Wael Sawan, Shell Upstream Director, said:

“Whale is the latest demonstration of our focus on simplification, replication and capital projects with shorter cycle times to drive greater value from our advantaged positions. We are building on more than 40 years of deep-water expertise to deliver competitive projects that yield high-margin barrels so that we are able to meet the energy demands of today while generating the cash required to help fund the development of the energy of the future.”

Whale will be the second Shell-operated deep-water development in the Gulf of Mexico to employ a simplified, cost-efficient host design.
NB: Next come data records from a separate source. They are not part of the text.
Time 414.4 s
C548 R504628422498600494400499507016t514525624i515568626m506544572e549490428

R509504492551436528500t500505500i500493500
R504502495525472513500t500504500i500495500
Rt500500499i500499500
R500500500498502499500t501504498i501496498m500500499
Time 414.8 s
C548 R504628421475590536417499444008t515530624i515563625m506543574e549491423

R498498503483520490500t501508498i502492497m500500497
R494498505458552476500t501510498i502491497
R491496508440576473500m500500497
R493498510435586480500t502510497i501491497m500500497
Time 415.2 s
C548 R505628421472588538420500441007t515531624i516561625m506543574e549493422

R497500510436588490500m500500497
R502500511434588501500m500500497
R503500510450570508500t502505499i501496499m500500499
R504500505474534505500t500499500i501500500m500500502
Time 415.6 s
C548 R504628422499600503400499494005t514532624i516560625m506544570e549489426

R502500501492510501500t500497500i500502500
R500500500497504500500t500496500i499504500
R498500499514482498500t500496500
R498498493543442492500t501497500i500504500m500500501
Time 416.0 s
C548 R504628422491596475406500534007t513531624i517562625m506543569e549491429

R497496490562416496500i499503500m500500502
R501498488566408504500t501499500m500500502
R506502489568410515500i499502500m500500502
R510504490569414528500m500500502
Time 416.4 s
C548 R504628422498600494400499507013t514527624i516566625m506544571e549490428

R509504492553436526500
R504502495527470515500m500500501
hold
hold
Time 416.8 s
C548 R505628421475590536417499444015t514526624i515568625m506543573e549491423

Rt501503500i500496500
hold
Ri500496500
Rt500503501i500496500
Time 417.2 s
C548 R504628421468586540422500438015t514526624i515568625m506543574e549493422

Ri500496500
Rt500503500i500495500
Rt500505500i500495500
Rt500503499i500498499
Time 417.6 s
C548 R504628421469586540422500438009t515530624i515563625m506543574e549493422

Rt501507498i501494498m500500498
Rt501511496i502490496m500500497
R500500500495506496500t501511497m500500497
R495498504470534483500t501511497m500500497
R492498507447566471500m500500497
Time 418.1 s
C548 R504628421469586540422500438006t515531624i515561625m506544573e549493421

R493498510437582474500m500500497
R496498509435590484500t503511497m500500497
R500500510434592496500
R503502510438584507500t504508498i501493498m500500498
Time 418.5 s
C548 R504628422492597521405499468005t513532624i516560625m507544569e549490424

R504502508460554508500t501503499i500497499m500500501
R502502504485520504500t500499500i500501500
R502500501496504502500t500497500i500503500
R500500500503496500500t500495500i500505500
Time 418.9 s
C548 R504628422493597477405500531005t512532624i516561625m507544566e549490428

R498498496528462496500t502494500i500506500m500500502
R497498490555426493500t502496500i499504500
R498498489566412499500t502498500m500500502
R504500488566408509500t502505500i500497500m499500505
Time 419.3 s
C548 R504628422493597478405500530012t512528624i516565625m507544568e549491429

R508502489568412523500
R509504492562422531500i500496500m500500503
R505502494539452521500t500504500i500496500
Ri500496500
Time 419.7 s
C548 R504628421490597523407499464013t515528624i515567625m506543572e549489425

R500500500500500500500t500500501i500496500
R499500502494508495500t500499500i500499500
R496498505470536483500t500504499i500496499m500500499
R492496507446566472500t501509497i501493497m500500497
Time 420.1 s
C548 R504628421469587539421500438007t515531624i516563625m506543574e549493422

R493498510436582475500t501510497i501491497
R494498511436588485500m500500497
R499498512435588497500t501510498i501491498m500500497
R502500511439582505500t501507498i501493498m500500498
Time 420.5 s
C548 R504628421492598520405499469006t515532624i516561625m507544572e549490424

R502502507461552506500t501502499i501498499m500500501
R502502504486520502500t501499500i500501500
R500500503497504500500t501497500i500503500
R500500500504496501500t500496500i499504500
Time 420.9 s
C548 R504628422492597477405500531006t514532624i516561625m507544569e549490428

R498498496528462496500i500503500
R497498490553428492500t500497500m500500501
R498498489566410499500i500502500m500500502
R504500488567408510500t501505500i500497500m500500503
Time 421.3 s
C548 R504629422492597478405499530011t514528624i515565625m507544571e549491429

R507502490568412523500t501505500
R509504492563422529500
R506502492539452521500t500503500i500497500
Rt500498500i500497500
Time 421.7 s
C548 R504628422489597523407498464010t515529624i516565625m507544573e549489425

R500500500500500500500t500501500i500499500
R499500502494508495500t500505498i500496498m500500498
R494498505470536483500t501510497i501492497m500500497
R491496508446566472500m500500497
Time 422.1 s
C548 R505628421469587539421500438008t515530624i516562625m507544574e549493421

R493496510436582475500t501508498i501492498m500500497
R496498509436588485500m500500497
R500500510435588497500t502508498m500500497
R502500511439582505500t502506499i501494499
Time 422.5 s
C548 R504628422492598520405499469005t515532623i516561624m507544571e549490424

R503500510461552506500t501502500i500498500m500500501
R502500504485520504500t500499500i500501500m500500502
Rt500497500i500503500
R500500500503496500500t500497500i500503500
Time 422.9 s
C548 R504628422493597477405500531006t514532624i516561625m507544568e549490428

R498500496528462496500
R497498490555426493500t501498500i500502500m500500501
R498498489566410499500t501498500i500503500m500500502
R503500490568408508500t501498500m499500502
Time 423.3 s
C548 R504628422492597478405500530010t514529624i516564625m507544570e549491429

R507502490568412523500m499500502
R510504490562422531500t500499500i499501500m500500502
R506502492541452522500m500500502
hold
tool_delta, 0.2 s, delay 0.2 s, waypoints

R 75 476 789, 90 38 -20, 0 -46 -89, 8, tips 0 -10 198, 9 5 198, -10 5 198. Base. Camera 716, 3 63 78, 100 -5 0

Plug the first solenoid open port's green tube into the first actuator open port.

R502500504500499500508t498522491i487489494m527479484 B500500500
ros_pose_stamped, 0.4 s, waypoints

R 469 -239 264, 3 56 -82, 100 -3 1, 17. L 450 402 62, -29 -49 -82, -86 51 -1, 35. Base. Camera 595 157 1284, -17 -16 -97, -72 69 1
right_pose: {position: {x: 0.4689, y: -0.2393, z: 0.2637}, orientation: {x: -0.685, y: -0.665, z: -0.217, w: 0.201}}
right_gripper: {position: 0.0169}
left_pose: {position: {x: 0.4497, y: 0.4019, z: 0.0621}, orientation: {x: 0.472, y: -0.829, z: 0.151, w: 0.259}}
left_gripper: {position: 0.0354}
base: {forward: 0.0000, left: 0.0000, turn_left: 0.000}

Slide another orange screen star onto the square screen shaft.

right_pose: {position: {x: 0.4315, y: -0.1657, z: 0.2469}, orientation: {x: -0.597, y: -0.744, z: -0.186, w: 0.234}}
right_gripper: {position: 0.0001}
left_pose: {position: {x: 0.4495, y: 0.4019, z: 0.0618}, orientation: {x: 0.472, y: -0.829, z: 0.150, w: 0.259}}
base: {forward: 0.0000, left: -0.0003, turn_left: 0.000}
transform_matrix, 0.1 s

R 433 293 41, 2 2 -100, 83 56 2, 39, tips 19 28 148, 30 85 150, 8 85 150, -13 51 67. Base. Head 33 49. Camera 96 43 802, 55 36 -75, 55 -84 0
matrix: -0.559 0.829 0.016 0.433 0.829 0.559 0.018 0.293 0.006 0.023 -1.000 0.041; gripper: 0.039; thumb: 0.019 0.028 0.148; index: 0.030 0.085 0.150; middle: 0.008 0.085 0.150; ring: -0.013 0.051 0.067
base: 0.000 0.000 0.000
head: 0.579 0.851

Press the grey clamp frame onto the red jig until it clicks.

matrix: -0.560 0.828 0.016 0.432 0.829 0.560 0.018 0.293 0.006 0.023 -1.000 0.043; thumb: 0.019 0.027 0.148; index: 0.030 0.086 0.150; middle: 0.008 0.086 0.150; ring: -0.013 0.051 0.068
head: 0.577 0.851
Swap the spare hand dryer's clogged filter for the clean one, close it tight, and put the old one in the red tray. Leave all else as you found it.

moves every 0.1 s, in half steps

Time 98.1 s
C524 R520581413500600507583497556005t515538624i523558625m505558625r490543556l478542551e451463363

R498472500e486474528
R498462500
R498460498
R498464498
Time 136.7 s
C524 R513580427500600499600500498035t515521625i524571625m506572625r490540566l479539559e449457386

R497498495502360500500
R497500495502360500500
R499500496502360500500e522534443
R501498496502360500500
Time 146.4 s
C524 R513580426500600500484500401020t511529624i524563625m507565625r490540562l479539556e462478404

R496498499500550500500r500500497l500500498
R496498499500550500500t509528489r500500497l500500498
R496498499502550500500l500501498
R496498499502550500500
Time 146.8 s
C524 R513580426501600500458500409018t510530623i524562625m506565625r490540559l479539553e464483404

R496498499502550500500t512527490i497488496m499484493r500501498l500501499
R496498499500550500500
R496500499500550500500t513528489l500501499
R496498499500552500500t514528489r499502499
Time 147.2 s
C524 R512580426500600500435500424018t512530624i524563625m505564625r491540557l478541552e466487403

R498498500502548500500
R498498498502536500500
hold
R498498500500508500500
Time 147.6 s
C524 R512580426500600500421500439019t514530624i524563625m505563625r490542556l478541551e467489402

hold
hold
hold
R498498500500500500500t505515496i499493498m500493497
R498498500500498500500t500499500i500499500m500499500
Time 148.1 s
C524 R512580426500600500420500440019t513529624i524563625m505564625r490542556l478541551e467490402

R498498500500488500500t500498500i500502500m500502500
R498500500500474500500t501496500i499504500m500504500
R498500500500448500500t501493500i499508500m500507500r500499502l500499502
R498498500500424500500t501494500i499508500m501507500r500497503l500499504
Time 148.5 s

With this development approach, Shell anticipates an internal rate of return estimated to be greater than 25%. The Whale development will feature energy-efficient gas turbines and compression systems. This development will be the latest addition to Shell’s Gulf of Mexico portfolio where its production is among the lowest greenhouse gas (GHG) intensity in the world for producing oil.

The Whale development, owned by Shell Offshore Inc. (60% operator) and Chevron U.S.A. Inc. (40%), is expected to reach peak production of approximately 100,000 barrels of oil equivalent per day (boe/d) and currently has an estimated, recoverable resource volume of 490 million boe. Whale will be Shell’s 12th deep-water host in the Gulf of Mexico and is currently scheduled to begin production in 2024.